Exhausted from often carrying disproportionate weight at home and in the workplace, navigating rising childcare costs, and too often being left out of the rooms where decisions are made. For all the progress it seems we’ve made, many of the challenges feel familiar, echoing battles fought by generations of courageous women before us.

At the Colorado Women’s Chamber of Commerce (CWCC) State of Business Luncheon, that tension between progress and persistence was palpable. The theme, “Moving Beyond Business as Usual,” was timely and authentic to the moment.

Each speaker including Emcee Jessica Porter of Denver7 provided inspiration to rise above. The event on March 5 at the Denver Center for Performing Arts also honored Maureen McDonald of HCA HealthONE with the CWCC Chamber Champion Award, and Former Colorado State Representative Shannon Bird with the CWCC Advocacy Award.

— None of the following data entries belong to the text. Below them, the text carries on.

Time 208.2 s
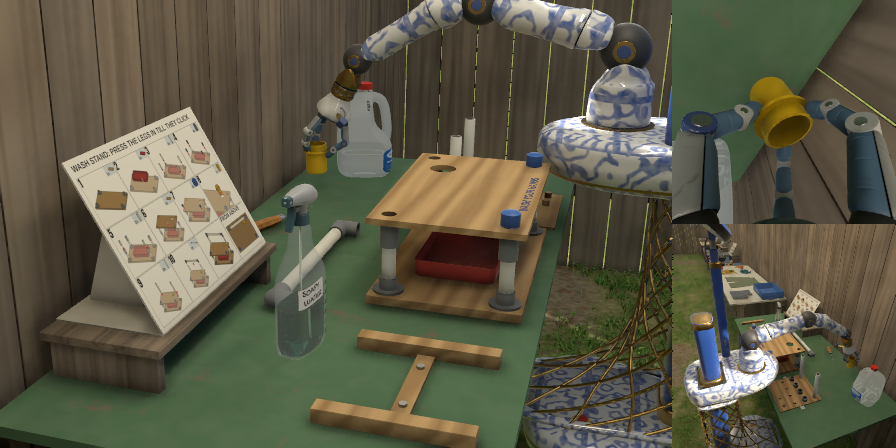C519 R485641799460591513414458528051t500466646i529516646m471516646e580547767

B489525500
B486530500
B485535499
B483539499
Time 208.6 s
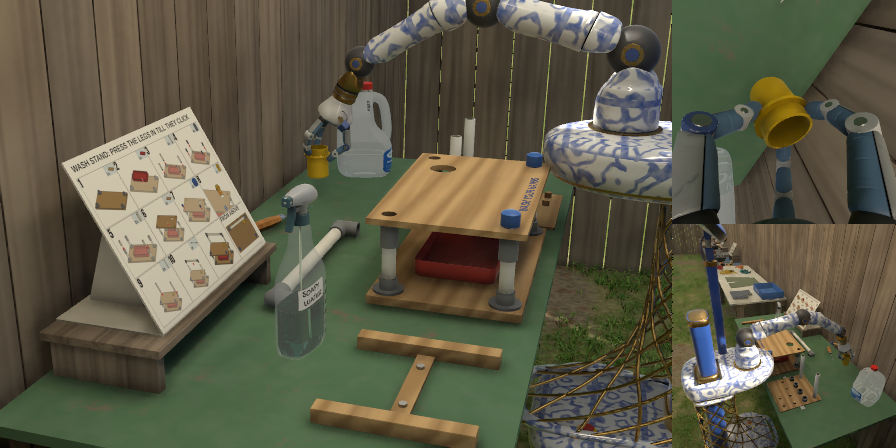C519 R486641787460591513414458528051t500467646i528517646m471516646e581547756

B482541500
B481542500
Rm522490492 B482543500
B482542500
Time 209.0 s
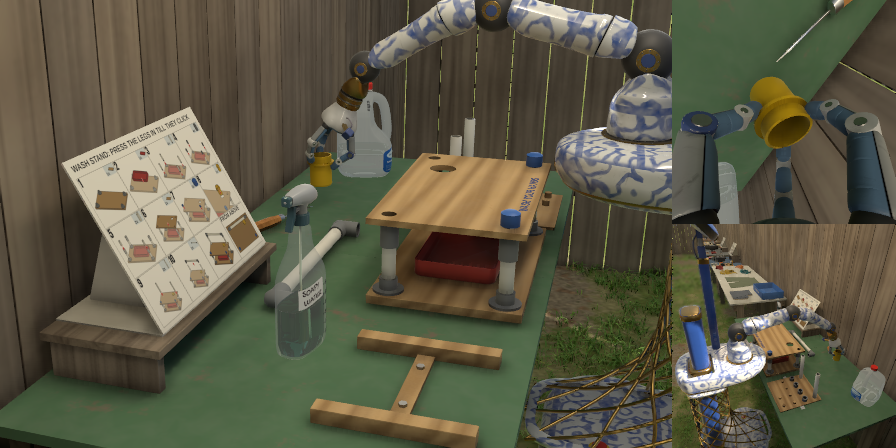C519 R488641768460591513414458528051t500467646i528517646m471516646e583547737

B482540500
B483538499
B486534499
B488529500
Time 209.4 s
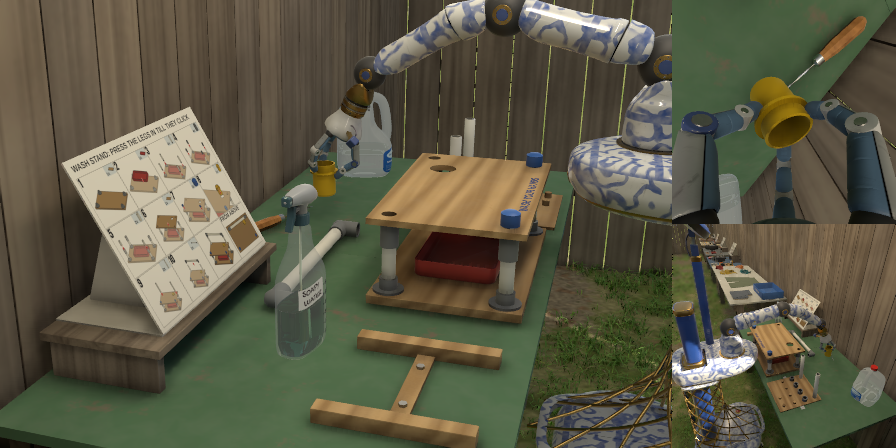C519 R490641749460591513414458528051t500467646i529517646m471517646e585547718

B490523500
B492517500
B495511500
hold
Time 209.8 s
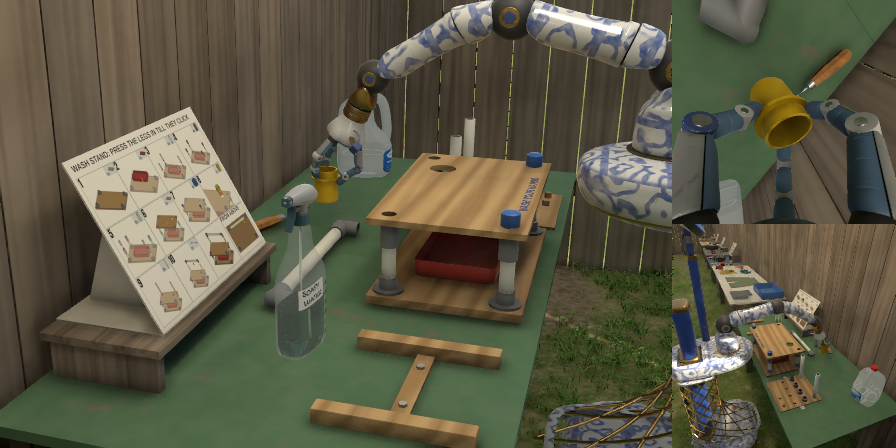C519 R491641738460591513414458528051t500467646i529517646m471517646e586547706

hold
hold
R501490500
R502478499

CWCC CEO Simone D. Ross, donning a Barbie pink pinstripe suit that glistened when the light hit it just right, set the tone for the event with a powerful speech. She invited the audience to raise their hands if they had ever left the workforce at any point in their careers and to consider what it cost them: momentum, a title, income, confidence.

Looking around, most, if not all, of the hundreds of women in the room raised their hands at some point, myself included. For a moment, I felt connected, seen, and finally not alone in this fight.

Ross then walked us through her journey climbing the corporate ladder while navigating major life milestones – giving birth, earning her MBA, going through a divorce, landing her dream job, and ultimately becoming CEO of CWCC, not necessarily in that order. As a proud first-generation, college-educated Black woman and the first in her family to have all of her constitutional rights, her path hasn’t been linear. What stood out most was the through line: setbacks were part of the journey, and the timing was rarely perfect, but she persisted.

Like many women, she made it clear she wanted it all and rejected the idea that she should have to choose between personal and professional success. Still, that didn’t stop corporate environments from forcing that choice.

She pushed back directly, naming a truth that resonated across the room, “We don’t always choose to leave the workforce – work leaves us.”

Ross painted the picture even more clearly: “Women are not leaving work. Work is leaving women. When a company refuses flexibility, work is leaving her. When she’s passed over because leadership assumes she wouldn’t want the travel or the responsibility, work is leaving her.”

Her words struck a chord. If we had been in church, I would have jumped up and shouted, “Amen.” Judging by the heads nodding around the room, I wasn’t alone.

She reframed another common narrative, noting that women aren’t just hitting a glass ceiling – we’re often starting from a “broken step at the very bottom of the ladder.”

Still, the message wasn’t without hope. Ross pointed to measurable progress, noting that women now make up 29% of C-suite roles, up from 17% a decade ago. Women of color account for just 7% of that 29%.

All is not lost. For those who choose, and are able, to stay in the workforce, some employers are beginning to meet the evolving needs of their employees.

During the luncheon, a solution-oriented panel conversation was moderated by Delta Dental CEO Kelli Clifton Ogunsanya, and featured women leaders across industries: Chief People Officer Marisa Daspit of Ibotta mobile tech company, Denver International Airport Chief of Staff Maria G. Meleandez, and HCA Healthcare Chief Nursing Executive Angie Voigt. The discussion centered on how employers are opening on-site childcare facilities, embracing more flexible work schedules as employees return to in-person work, and investing in leadership development to better support long-term success.

And while some women are still pushing to access those rooms, others are choosing a different path entirely. Increasingly, women are leaving traditional workplaces to start their own businesses – at times by choice, but often out of necessity.

With unemployment rates among women, especially Black women with college degrees, at a 25-year high, entrepreneurship is not always a dream. For many, it’s a pivot for survival.

As equity efforts are scaled back and the cost of living continues to rise, women will keep making something out of nothing, not necessarily because we want to, but because we have to.

And maybe that’s why one line from Ross continues to resonate long after the luncheon ended: “Women are not DEI. They are GDP.”

This conversation hits a little too close to home for me and other accomplished women in my circle. Whether it’s through policy decisions, intentionally hiring Black women, or making more substantial investments in Black women-owned businesses, we should not ignore the “canary in the coal mine,” as noted by political science professor and longtime public policy expert Nykia Greene-Young, PhD.

Greene-Young, domestic policy coordinator at the W.E.B. DuBois Southern Center for Studies in Public Policy, explains, “Black feminist scholars have long argued that the conditions facing Black women workers reveal the health of the broader economy. In fact, economists often view rising unemployment among Black women as an early indicator of broader economic instability.”

The Women’s Chamber of Commerce event reminded us that women must continue to take action now.